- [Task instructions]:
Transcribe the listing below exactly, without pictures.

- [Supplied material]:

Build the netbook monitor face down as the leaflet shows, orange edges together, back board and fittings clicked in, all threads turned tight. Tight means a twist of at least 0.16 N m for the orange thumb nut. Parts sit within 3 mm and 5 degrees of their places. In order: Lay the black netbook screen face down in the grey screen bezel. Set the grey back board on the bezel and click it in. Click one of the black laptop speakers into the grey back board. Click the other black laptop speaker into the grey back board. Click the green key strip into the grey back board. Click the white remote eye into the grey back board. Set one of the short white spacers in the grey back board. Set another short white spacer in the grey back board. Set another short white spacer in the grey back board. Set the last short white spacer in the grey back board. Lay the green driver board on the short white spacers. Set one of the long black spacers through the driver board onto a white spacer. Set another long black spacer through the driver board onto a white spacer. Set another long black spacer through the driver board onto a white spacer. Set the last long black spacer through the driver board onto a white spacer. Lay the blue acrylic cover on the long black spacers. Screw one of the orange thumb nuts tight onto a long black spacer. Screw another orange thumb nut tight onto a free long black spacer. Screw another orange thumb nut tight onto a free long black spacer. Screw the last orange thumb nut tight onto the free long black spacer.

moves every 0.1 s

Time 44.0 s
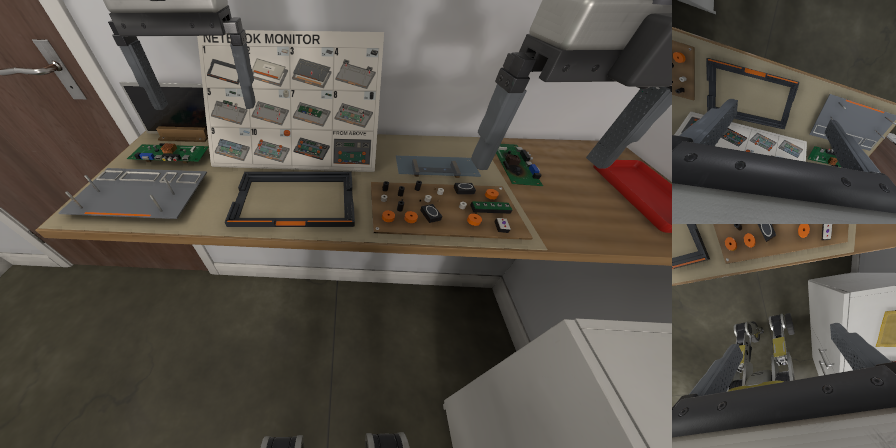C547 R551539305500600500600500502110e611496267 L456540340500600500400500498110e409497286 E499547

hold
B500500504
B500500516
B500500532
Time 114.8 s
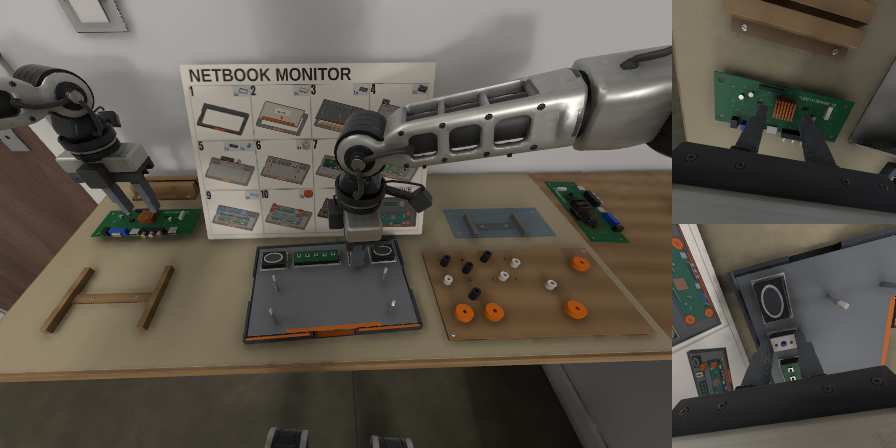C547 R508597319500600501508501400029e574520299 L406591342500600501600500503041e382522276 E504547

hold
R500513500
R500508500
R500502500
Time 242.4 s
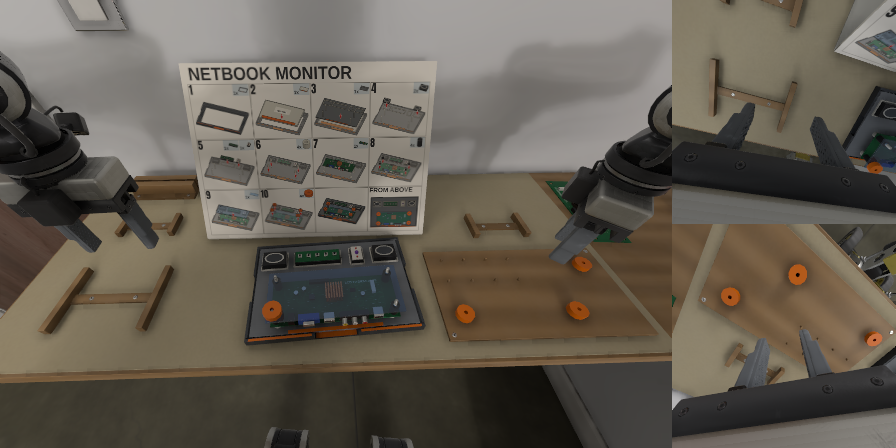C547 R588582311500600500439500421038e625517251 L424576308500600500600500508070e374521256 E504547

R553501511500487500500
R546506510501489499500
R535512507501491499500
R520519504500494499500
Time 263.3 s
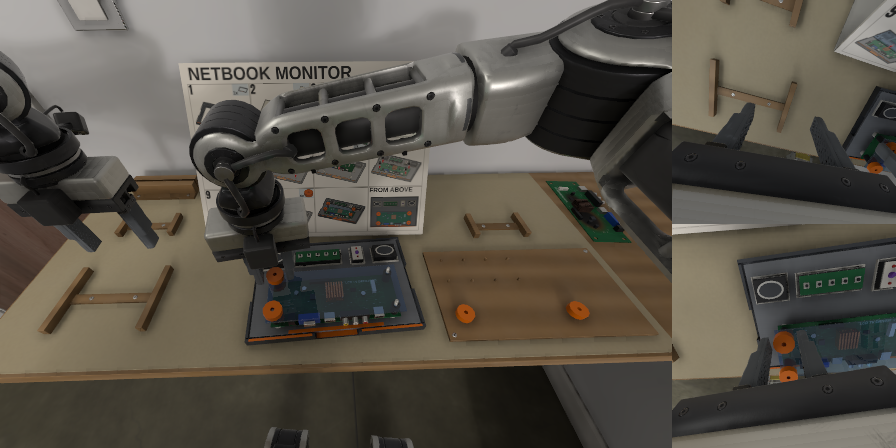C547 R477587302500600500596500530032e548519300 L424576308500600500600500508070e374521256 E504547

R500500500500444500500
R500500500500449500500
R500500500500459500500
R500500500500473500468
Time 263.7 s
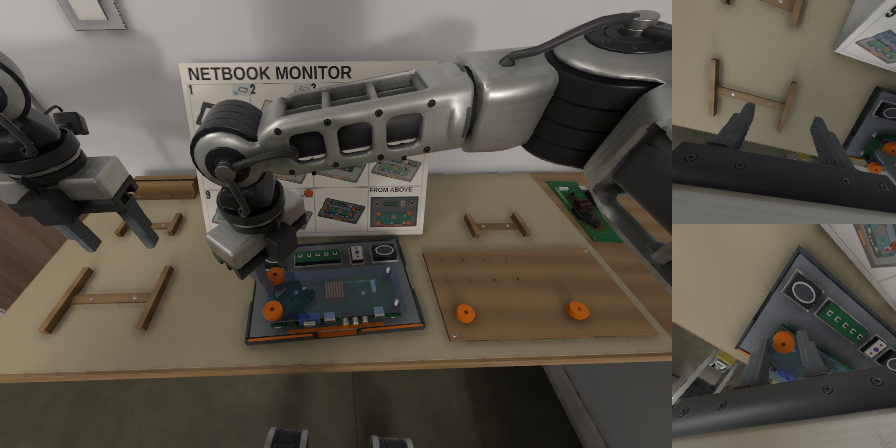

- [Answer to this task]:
Build the netbook monitor face down as the leaflet shows, orange edges together, back board and fittings clicked in, all threads turned tight. Tight means a twist of at least 0.16 N m for the orange thumb nut. Parts sit within 3 mm and 5 degrees of their places. In order: Lay the black netbook screen face down in the grey screen bezel. Set the grey back board on the bezel and click it in. Click one of the black laptop speakers into the grey back board. Click the other black laptop speaker into the grey back board. Click the green key strip into the grey back board. Click the white remote eye into the grey back board. Set one of the short white spacers in the grey back board. Set another short white spacer in the grey back board. Set another short white spacer in the grey back board. Set the last short white spacer in the grey back board. Lay the green driver board on the short white spacers. Set one of the long black spacers through the driver board onto a white spacer. Set another long black spacer through the driver board onto a white spacer. Set another long black spacer through the driver board onto a white spacer. Set the last long black spacer through the driver board onto a white spacer. Lay the blue acrylic cover on the long black spacers. Screw one of the orange thumb nuts tight onto a long black spacer. Screw another orange thumb nut tight onto a free long black spacer. Screw another orange thumb nut tight onto a free long black spacer. Screw the last orange thumb nut tight onto the free long black spacer.

moves every 0.1 s

Time 44.0 s
C547 R551539305500600500600500502110e611496267 L456540340500600500400500498110e409497286 E499547

hold
B500500504
B500500516
B500500532
Time 114.8 s
C547 R508597319500600501508501400029e574520299 L406591342500600501600500503041e382522276 E504547

hold
R500513500
R500508500
R500502500
Time 242.4 s
C547 R588582311500600500439500421038e625517251 L424576308500600500600500508070e374521256 E504547

R553501511500487500500
R546506510501489499500
R535512507501491499500
R520519504500494499500
Time 263.3 s
C547 R477587302500600500596500530032e548519300 L424576308500600500600500508070e374521256 E504547

R500500500500444500500
R500500500500449500500
R500500500500459500500
R500500500500473500468
Time 263.7 s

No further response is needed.